In der Zeichnung, die einen Querschnitt durch eine Schleuderform darstellt, in der das neue Verfahren ausgeübt wird, bedeutet "A" die Schleuderform, "B" die Schicht aus körniger Masse und "C" den Hohlkörper, der herzustellen ist.
Claims (4)
1. Auskleidemasse für Schleudergießformen,
gekennzeichnet durch ein Einheitsgewicht des zur Bildung der Schicht benutzten körnigen Stoffes höher oder gleich oder annähernd gleich dem Einheitsgewicht des Baustoffes, um dem der Hohlkörper zu bilden ist.
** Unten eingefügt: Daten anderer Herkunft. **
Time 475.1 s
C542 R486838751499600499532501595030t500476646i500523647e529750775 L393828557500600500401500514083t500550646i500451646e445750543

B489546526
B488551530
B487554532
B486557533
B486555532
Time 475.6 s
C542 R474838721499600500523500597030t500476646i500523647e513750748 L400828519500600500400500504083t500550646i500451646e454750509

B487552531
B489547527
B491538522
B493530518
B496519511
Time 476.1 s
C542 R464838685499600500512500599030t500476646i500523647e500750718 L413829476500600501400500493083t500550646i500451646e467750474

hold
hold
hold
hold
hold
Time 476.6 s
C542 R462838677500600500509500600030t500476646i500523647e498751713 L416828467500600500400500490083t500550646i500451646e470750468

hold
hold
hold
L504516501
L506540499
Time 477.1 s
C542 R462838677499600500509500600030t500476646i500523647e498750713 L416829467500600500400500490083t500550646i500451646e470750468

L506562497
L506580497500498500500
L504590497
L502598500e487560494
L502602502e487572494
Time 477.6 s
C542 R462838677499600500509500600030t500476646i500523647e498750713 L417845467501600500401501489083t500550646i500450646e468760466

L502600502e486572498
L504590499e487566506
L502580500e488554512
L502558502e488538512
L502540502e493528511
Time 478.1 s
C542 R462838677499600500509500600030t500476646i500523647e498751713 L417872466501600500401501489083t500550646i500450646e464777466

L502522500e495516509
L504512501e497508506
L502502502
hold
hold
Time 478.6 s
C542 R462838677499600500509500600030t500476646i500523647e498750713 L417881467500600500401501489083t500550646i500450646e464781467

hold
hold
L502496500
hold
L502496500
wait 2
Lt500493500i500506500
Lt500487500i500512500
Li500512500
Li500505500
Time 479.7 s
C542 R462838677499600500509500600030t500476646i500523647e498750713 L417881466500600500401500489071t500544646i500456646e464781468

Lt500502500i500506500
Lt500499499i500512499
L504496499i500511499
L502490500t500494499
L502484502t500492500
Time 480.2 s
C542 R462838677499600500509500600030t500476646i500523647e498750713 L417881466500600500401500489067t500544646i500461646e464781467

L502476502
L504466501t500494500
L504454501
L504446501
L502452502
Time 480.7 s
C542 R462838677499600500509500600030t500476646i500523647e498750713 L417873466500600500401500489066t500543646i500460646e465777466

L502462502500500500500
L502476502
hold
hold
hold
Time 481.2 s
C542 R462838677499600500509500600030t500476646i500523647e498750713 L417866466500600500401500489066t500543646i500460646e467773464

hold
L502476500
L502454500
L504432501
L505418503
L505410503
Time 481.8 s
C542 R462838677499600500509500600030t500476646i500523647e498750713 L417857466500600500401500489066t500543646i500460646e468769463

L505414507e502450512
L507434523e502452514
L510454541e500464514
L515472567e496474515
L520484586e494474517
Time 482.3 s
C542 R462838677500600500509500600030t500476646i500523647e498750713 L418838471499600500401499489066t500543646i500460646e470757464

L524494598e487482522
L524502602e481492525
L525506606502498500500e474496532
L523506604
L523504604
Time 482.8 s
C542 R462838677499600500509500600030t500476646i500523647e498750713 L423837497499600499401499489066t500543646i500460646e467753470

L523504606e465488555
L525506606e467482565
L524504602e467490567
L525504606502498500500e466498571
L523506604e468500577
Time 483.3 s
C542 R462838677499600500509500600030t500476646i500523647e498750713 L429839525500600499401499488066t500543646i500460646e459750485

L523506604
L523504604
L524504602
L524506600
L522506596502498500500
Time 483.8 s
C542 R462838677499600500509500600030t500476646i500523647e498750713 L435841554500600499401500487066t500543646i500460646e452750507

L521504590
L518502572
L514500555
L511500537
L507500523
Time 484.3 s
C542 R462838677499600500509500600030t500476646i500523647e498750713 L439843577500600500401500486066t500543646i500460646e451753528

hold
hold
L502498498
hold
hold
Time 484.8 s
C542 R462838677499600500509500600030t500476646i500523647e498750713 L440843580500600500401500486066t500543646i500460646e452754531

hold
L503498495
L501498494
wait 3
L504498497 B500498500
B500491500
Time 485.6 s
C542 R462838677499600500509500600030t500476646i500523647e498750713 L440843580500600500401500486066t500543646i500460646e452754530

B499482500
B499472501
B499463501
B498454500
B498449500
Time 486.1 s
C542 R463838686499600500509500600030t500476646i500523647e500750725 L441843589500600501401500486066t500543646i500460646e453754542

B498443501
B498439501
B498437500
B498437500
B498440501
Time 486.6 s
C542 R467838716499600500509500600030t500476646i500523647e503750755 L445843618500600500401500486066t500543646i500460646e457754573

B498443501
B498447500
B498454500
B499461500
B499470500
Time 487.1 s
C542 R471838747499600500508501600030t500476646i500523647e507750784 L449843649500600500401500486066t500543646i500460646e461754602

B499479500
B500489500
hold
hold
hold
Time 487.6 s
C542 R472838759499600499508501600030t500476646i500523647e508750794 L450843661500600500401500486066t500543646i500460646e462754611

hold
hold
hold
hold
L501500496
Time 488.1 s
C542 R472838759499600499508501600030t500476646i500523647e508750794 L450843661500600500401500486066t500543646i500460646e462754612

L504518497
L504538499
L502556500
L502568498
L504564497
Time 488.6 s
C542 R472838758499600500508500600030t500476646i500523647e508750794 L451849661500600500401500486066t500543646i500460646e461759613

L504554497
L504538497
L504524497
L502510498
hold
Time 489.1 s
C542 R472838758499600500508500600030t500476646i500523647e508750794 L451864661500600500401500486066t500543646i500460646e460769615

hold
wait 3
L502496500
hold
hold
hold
2. Auskleidemasse nach Anspruch 1, dadurch gekennzeichnet, dass die zur Verwendung kommende körnige Masse aus Metallpulver, Drehspänen, Walzensinter oder dergleichen besteht.
3. Auskleidemasse nach Anspruch 1 und 2, dadurch gekennzeichnet, dass die zur Bildung der körnigen Masse benutzten Stoffe durch Mahlen, Mischen und Zusammenstellen nach chemischen und sonstigen stofflichen Eigenschaften hergestellt und geeignet sind, die beim Schleudern, Eingießen und Erstarren des Baustoffes des Hohlkörpers auftretenden Drücke und Temperaturen auszuhalten, ohne ihre körnige Eigenschaft zu verlieren.
4. Auskleidemasse nach Anspruch 1 bis 3, dadurch gekennzeichnet, dass die Zusammensetzung der, die körnige Schicht bildende Masse so gewählt wird, dass sie einen gewollten Einfluss auf die Eigenschaften der Außenschicht des zu bildenden Hohlkörpers ausübt.